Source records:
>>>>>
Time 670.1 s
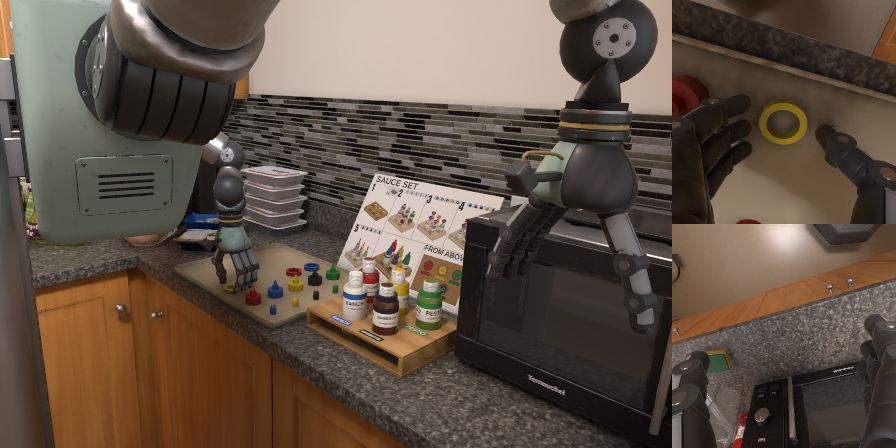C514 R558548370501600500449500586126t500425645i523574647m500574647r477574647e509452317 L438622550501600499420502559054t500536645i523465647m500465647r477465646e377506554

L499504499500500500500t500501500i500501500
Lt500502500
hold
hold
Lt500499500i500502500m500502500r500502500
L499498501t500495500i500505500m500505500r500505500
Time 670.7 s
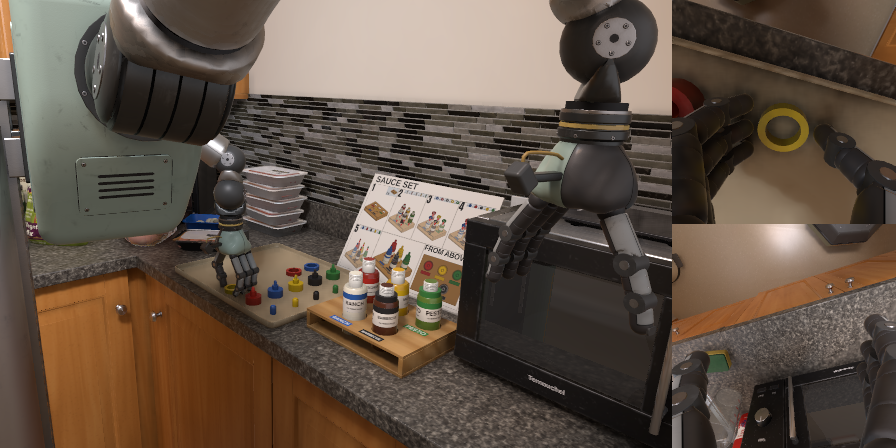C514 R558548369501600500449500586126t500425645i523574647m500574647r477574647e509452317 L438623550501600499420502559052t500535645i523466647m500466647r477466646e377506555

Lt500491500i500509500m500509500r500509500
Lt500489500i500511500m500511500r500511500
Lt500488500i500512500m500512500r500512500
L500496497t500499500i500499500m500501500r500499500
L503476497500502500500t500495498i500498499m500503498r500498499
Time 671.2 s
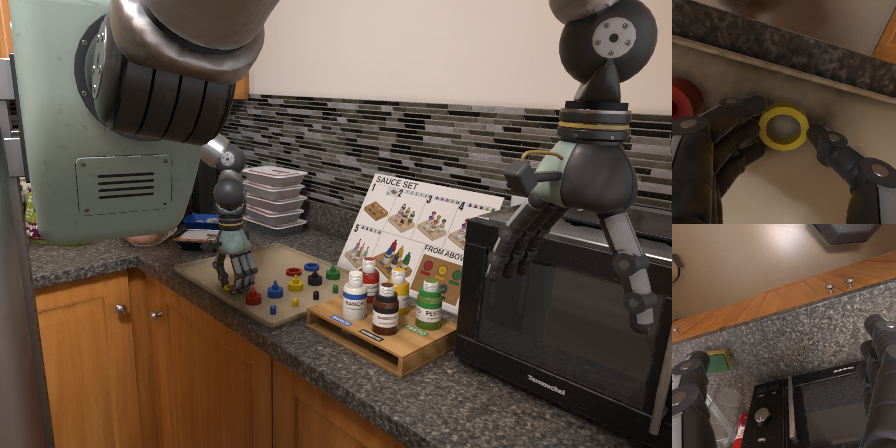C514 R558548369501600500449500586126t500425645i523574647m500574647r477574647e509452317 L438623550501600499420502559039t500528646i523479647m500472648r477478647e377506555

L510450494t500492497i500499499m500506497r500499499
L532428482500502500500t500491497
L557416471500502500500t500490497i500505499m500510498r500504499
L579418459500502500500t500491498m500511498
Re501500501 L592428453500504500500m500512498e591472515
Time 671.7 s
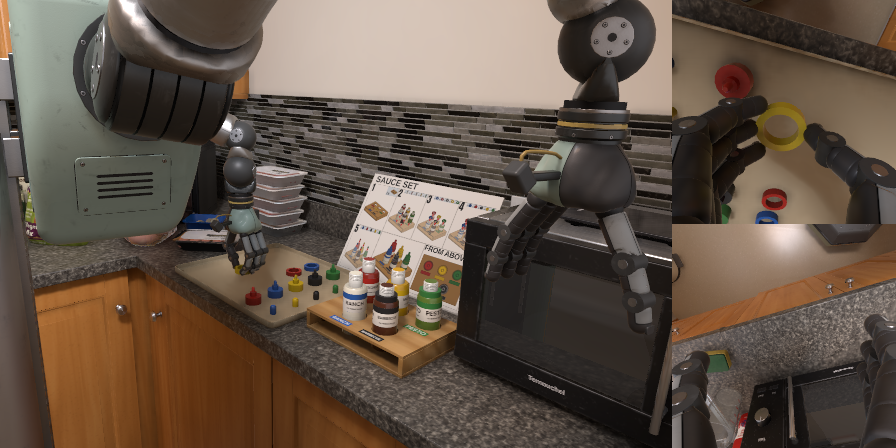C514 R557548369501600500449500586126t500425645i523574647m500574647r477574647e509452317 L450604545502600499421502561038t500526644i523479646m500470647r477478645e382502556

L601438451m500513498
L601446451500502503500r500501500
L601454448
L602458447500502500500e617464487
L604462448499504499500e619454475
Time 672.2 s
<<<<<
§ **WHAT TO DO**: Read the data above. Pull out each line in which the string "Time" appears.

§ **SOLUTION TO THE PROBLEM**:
Time 670.1 s
Time 670.7 s
Time 671.2 s
Time 671.7 s
Time 672.2 s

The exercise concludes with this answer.